A method to trap transient and weak interacting protein complexes for structural studies

Vishnu Priyanka Reddy Chichili  1 Veerendra Kumar  1 J Sivaraman  1
Affiliations

A method to trap transient and weak interacting protein complexes for structural studies

Vishnu Priyanka Reddy Chichili et al. Intrinsically Disord Proteins. .

Abstract

Several key biological events adopt a "hit-and-run" strategy in their transient interactions between binding partners. In some instances, the disordered nature of one of the binding partners severely hampers the success of co-crystallization, often leading to the crystallization of just one of the partners.
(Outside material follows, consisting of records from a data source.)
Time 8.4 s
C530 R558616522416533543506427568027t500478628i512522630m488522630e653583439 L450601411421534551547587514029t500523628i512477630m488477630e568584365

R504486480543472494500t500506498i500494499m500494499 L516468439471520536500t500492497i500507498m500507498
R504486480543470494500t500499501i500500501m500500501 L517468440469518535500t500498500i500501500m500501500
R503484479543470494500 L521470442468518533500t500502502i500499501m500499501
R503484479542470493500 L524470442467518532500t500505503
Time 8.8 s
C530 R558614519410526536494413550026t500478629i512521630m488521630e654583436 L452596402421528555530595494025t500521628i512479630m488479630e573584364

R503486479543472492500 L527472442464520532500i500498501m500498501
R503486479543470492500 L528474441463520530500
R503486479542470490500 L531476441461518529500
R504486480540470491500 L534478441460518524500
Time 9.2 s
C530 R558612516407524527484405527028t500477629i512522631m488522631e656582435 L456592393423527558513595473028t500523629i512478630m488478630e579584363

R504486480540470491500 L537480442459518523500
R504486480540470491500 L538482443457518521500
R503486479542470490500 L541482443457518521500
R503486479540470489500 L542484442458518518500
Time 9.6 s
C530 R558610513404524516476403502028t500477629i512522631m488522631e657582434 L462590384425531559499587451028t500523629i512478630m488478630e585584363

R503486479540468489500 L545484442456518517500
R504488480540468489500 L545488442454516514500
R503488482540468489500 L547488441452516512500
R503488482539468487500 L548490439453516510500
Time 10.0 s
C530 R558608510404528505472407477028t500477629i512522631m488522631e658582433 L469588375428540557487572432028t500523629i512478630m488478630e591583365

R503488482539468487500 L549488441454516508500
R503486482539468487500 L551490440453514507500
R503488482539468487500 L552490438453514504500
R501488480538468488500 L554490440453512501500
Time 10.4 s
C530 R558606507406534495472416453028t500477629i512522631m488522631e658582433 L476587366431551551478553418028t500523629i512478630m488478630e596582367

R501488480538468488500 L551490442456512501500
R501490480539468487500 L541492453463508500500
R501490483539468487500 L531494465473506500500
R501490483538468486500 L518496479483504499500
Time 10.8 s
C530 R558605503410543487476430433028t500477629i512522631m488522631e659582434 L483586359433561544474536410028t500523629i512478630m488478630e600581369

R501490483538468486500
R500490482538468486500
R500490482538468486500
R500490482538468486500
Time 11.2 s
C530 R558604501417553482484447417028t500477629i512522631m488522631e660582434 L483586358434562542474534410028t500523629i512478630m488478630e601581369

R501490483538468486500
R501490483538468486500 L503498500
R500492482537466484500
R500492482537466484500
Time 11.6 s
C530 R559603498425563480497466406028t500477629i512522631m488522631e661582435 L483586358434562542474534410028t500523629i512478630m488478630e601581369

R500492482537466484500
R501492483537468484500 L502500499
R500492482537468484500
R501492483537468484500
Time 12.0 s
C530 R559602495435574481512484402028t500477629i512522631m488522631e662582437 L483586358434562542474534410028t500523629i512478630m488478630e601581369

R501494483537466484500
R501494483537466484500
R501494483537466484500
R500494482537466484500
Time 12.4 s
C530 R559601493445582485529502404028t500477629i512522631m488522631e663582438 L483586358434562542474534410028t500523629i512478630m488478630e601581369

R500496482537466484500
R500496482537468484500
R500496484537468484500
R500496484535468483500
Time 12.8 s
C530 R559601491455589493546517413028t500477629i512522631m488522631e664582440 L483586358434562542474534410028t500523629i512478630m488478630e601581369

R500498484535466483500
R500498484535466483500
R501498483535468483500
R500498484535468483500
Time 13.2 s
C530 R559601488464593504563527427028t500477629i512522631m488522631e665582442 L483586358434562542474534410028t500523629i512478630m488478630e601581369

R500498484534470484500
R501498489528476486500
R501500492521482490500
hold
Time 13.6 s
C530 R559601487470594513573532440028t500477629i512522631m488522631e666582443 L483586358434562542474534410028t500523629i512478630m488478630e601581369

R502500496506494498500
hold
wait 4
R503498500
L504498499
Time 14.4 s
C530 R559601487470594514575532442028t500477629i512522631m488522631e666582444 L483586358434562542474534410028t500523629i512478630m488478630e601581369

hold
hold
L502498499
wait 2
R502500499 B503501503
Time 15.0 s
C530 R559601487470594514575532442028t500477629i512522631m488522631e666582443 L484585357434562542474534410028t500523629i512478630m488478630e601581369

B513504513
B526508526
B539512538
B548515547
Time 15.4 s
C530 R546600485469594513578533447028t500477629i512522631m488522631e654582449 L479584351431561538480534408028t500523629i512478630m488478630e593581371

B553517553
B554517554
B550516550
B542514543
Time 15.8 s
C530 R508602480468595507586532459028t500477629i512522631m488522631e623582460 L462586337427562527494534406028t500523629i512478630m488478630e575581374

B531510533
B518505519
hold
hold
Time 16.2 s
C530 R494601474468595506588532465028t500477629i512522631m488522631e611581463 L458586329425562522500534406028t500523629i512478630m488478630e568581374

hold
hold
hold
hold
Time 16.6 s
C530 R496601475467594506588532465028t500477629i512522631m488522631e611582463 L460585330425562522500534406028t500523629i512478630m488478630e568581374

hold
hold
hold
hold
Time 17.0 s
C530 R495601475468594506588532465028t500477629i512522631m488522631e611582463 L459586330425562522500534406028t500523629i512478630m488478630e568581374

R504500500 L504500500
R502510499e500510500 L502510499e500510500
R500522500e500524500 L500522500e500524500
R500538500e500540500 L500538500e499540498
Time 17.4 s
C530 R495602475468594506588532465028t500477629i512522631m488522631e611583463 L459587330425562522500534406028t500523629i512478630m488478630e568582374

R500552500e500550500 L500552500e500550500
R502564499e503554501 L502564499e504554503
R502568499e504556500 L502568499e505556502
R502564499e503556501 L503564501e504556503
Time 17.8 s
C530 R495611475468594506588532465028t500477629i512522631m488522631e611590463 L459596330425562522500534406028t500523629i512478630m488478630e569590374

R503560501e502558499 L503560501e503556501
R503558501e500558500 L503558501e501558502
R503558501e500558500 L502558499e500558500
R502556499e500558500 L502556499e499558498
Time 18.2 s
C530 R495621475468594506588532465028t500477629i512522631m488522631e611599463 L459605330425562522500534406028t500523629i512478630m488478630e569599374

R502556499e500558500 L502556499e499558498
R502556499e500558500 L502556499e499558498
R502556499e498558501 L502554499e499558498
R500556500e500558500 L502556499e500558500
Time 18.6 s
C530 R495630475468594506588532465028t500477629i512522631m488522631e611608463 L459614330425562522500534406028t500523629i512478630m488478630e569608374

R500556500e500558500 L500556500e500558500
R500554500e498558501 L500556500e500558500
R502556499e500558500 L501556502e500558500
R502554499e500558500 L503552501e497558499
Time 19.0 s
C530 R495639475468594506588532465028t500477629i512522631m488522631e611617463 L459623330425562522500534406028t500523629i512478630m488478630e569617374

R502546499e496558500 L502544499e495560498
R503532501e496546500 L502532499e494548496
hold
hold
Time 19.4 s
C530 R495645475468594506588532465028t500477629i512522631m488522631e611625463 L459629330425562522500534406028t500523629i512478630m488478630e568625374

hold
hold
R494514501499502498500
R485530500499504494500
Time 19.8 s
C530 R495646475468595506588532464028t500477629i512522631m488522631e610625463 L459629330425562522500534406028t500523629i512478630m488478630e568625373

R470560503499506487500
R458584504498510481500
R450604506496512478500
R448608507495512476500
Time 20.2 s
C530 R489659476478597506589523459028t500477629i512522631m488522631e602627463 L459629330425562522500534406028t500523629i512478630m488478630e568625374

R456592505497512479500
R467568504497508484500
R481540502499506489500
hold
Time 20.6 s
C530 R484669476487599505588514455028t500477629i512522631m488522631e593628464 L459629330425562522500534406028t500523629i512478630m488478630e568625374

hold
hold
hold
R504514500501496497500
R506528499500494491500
Here, we discuss a method to trap weak and transient protein interactions for crystallization. This approach requires the structural details of at least one of the interacting partners and binding knowledge to dock the known minimum binding region (peptide) of the protein onto the other using an optimal-sized linker. Prior to crystallization, the purified linked construct should be verified for its intact folding and stability. Following structure determination, structure-guided functional studies are performed with independent, full-length unlinked proteins to validate the findings of the linked complex. We designed this approach and then validated its efficacy using a 24 amino acid minimum binding region of the intrinsically disordered, neuron-specific substrates, Neurogranin and Neuromodulin, joined via a Gly-linker to their interacting partner, Calmodulin. Moreover, the reported functional studies with independent full-length proteins confirmed the findings of the linked peptide complexes. Based on our studies, and in combination with the supporting literature, we suggest that optimized linkers can provide an environment to mimic the natural interactions between binding partners, and offer a useful strategy for structural studies to trap weak and transient interactions involved in several biological processes.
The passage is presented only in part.